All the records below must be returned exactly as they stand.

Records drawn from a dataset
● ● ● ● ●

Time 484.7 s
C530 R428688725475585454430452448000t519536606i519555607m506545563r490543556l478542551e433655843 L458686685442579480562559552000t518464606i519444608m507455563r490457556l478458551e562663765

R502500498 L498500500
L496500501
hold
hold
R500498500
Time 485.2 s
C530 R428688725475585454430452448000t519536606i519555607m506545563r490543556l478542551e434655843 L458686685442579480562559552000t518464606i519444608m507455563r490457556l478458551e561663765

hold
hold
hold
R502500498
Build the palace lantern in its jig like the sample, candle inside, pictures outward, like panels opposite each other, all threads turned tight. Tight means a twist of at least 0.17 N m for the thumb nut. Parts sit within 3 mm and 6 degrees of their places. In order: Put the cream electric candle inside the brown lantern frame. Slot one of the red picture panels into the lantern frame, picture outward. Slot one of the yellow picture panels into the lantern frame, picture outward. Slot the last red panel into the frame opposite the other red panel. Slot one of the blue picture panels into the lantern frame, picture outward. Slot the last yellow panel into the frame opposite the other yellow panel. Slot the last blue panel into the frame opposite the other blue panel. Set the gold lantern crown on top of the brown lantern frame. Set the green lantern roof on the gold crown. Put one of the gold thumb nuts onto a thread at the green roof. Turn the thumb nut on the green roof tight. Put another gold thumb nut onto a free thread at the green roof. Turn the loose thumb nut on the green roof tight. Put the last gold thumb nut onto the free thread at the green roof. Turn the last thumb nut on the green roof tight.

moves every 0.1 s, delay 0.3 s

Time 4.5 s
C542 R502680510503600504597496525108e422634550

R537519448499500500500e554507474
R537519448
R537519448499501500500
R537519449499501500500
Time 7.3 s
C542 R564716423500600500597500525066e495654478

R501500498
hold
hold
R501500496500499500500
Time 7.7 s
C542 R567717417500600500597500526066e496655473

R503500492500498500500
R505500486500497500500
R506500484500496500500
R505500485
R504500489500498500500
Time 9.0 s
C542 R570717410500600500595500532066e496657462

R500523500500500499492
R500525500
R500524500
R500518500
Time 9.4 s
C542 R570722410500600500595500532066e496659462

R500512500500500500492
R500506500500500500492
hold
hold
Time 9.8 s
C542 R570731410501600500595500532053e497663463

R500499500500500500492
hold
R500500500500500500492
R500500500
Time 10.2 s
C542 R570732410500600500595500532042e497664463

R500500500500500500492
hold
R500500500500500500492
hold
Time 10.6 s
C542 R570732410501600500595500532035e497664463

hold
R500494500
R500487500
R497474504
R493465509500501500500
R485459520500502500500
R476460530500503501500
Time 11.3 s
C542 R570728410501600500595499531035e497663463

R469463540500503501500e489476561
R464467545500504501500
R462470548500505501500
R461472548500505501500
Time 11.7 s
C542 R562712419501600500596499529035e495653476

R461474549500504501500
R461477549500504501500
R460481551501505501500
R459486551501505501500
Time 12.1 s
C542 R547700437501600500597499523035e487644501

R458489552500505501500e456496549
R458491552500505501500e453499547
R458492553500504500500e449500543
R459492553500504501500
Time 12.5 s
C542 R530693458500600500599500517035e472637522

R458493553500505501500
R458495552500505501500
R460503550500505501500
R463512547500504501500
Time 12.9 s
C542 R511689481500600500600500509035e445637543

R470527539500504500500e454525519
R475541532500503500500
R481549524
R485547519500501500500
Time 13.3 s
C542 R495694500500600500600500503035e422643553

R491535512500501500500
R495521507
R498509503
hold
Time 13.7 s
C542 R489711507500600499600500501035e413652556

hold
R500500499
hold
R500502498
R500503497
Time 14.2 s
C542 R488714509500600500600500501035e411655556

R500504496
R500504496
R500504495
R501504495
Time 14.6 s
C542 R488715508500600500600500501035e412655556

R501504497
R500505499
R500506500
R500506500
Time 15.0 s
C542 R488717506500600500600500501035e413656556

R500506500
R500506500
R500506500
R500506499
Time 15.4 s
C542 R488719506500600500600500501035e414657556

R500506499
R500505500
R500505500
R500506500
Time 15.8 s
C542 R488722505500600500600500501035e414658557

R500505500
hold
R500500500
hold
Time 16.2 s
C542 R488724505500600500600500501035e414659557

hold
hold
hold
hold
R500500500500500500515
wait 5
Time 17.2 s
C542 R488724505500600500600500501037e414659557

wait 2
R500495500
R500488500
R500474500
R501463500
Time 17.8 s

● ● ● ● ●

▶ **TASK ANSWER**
Time 484.7 s
C530 R428688725475585454430452448000t519536606i519555607m506545563r490543556l478542551e433655843 L458686685442579480562559552000t518464606i519444608m507455563r490457556l478458551e562663765

R502500498 L498500500
L496500501
hold
hold
R500498500
Time 485.2 s
C530 R428688725475585454430452448000t519536606i519555607m506545563r490543556l478542551e434655843 L458686685442579480562559552000t518464606i519444608m507455563r490457556l478458551e561663765

hold
hold
hold
R502500498
Build the palace lantern in its jig like the sample, candle inside, pictures outward, like panels opposite each other, all threads turned tight. Tight means a twist of at least 0.17 N m for the thumb nut. Parts sit within 3 mm and 6 degrees of their places. In order: Put the cream electric candle inside the brown lantern frame. Slot one of the red picture panels into the lantern frame, picture outward. Slot one of the yellow picture panels into the lantern frame, picture outward. Slot the last red panel into the frame opposite the other red panel. Slot one of the blue picture panels into the lantern frame, picture outward. Slot the last yellow panel into the frame opposite the other yellow panel. Slot the last blue panel into the frame opposite the other blue panel. Set the gold lantern crown on top of the brown lantern frame. Set the green lantern roof on the gold crown. Put one of the gold thumb nuts onto a thread at the green roof. Turn the thumb nut on the green roof tight. Put another gold thumb nut onto a free thread at the green roof. Turn the loose thumb nut on the green roof tight. Put the last gold thumb nut onto the free thread at the green roof. Turn the last thumb nut on the green roof tight.

moves every 0.1 s, delay 0.3 s

Time 4.5 s
C542 R502680510503600504597496525108e422634550

R537519448499500500500e554507474
R537519448
R537519448499501500500
R537519449499501500500
Time 7.3 s
C542 R564716423500600500597500525066e495654478

R501500498
hold
hold
R501500496500499500500
Time 7.7 s
C542 R567717417500600500597500526066e496655473

R503500492500498500500
R505500486500497500500
R506500484500496500500
R505500485
R504500489500498500500
Time 9.0 s
C542 R570717410500600500595500532066e496657462

R500523500500500499492
R500525500
R500524500
R500518500
Time 9.4 s
C542 R570722410500600500595500532066e496659462

R500512500500500500492
R500506500500500500492
hold
hold
Time 9.8 s
C542 R570731410501600500595500532053e497663463

R500499500500500500492
hold
R500500500500500500492
R500500500
Time 10.2 s
C542 R570732410500600500595500532042e497664463

R500500500500500500492
hold
R500500500500500500492
hold
Time 10.6 s
C542 R570732410501600500595500532035e497664463

hold
R500494500
R500487500
R497474504
R493465509500501500500
R485459520500502500500
R476460530500503501500
Time 11.3 s
C542 R570728410501600500595499531035e497663463

R469463540500503501500e489476561
R464467545500504501500
R462470548500505501500
R461472548500505501500
Time 11.7 s
C542 R562712419501600500596499529035e495653476

R461474549500504501500
R461477549500504501500
R460481551501505501500
R459486551501505501500
Time 12.1 s
C542 R547700437501600500597499523035e487644501

R458489552500505501500e456496549
R458491552500505501500e453499547
R458492553500504500500e449500543
R459492553500504501500
Time 12.5 s
C542 R530693458500600500599500517035e472637522

R458493553500505501500
R458495552500505501500
R460503550500505501500
R463512547500504501500
Time 12.9 s
C542 R511689481500600500600500509035e445637543

R470527539500504500500e454525519
R475541532500503500500
R481549524
R485547519500501500500
Time 13.3 s
C542 R495694500500600500600500503035e422643553

R491535512500501500500
R495521507
R498509503
hold
Time 13.7 s
C542 R489711507500600499600500501035e413652556

hold
R500500499
hold
R500502498
R500503497
Time 14.2 s
C542 R488714509500600500600500501035e411655556

R500504496
R500504496
R500504495
R501504495
Time 14.6 s
C542 R488715508500600500600500501035e412655556

R501504497
R500505499
R500506500
R500506500
Time 15.0 s
C542 R488717506500600500600500501035e413656556

R500506500
R500506500
R500506500
R500506499
Time 15.4 s
C542 R488719506500600500600500501035e414657556

R500506499
R500505500
R500505500
R500506500
Time 15.8 s
C542 R488722505500600500600500501035e414658557

R500505500
hold
R500500500
hold
Time 16.2 s
C542 R488724505500600500600500501035e414659557

hold
hold
hold
hold
R500500500500500500515
wait 5
Time 17.2 s
C542 R488724505500600500600500501037e414659557

wait 2
R500495500
R500488500
R500474500
R501463500
Time 17.8 s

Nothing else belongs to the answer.